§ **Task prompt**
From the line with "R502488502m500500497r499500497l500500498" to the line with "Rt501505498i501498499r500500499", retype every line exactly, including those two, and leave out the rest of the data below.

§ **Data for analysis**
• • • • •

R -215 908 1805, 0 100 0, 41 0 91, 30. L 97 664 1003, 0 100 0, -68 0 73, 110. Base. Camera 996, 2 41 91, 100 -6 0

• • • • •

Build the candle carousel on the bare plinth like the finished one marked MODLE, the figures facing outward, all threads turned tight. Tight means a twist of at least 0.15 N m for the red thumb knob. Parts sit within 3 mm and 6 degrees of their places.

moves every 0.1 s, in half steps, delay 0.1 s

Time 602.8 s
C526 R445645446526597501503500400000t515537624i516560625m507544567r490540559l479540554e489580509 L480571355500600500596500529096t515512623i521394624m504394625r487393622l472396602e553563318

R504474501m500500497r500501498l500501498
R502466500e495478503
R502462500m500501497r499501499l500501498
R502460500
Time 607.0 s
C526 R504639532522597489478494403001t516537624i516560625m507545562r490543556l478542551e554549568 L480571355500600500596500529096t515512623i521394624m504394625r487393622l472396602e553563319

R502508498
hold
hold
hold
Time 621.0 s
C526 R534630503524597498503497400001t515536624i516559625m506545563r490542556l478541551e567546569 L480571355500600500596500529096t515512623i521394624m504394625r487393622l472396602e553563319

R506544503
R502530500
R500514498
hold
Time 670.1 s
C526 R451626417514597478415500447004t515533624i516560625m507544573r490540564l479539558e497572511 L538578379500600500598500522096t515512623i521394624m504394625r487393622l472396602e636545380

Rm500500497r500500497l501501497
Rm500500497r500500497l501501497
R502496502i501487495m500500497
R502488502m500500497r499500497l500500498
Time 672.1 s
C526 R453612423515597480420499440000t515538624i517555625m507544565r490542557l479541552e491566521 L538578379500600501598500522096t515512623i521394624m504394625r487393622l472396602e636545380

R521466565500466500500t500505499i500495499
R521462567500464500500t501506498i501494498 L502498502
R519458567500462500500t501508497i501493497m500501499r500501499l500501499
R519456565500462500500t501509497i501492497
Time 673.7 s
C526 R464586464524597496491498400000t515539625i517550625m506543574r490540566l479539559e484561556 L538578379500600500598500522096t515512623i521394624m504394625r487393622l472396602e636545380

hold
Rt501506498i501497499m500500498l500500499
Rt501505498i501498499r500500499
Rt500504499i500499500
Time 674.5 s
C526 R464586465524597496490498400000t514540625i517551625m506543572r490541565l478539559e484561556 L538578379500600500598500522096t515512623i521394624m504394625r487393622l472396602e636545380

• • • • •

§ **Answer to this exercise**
R502488502m500500497r499500497l500500498
Time 672.1 s
C526 R453612423515597480420499440000t515538624i517555625m507544565r490542557l479541552e491566521 L538578379500600501598500522096t515512623i521394624m504394625r487393622l472396602e636545380

R521466565500466500500t500505499i500495499
R521462567500464500500t501506498i501494498 L502498502
R519458567500462500500t501508497i501493497m500501499r500501499l500501499
R519456565500462500500t501509497i501492497
Time 673.7 s
C526 R464586464524597496491498400000t515539625i517550625m506543574r490540566l479539559e484561556 L538578379500600500598500522096t515512623i521394624m504394625r487393622l472396602e636545380

hold
Rt501506498i501497499m500500498l500500499
Rt501505498i501498499r500500499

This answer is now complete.